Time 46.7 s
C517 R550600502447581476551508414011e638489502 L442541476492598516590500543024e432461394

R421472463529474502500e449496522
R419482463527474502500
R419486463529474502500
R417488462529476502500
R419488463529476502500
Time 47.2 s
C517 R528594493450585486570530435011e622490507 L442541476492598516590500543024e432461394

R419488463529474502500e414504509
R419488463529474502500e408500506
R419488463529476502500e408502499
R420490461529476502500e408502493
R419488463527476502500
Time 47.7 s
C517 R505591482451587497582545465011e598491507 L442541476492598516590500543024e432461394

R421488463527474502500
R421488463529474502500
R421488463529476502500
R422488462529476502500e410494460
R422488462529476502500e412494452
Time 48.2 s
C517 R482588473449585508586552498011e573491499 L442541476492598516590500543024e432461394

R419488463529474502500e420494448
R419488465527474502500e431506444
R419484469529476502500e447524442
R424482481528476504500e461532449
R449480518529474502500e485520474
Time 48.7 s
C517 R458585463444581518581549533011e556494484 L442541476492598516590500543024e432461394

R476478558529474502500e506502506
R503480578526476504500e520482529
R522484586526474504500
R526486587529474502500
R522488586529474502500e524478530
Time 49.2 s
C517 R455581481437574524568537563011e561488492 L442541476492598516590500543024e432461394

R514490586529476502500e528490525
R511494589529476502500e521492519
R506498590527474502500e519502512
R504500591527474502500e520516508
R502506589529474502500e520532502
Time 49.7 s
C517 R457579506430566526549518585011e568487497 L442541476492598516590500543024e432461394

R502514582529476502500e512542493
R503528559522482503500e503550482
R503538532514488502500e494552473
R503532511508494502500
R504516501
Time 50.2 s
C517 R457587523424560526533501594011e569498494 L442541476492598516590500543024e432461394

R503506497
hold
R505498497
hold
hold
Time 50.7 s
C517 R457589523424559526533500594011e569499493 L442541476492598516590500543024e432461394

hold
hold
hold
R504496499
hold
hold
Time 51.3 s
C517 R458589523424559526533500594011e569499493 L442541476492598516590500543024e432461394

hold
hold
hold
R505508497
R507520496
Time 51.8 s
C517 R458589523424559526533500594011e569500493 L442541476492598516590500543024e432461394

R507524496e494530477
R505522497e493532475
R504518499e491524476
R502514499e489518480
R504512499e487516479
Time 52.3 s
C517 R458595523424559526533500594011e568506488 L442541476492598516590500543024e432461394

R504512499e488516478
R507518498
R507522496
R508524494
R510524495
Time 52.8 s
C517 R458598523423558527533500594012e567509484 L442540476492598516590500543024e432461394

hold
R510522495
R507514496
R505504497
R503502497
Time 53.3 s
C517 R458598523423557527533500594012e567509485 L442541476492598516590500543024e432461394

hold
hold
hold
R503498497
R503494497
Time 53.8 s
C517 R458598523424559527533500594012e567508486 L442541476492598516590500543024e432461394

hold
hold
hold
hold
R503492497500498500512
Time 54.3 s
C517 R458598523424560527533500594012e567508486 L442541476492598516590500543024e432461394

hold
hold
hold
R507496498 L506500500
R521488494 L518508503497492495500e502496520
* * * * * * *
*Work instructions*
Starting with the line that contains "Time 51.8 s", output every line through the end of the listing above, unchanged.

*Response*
Time 51.8 s
C517 R458589523424559526533500594011e569500493 L442541476492598516590500543024e432461394

R507524496e494530477
R505522497e493532475
R504518499e491524476
R502514499e489518480
R504512499e487516479
Time 52.3 s
C517 R458595523424559526533500594011e568506488 L442541476492598516590500543024e432461394

R504512499e488516478
R507518498
R507522496
R508524494
R510524495
Time 52.8 s
C517 R458598523423558527533500594012e567509484 L442540476492598516590500543024e432461394

hold
R510522495
R507514496
R505504497
R503502497
Time 53.3 s
C517 R458598523423557527533500594012e567509485 L442541476492598516590500543024e432461394

hold
hold
hold
R503498497
R503494497
Time 53.8 s
C517 R458598523424559527533500594012e567508486 L442541476492598516590500543024e432461394

hold
hold
hold
hold
R503492497500498500512
Time 54.3 s
C517 R458598523424560527533500594012e567508486 L442541476492598516590500543024e432461394

hold
hold
hold
R507496498 L506500500
R521488494 L518508503497492495500e502496520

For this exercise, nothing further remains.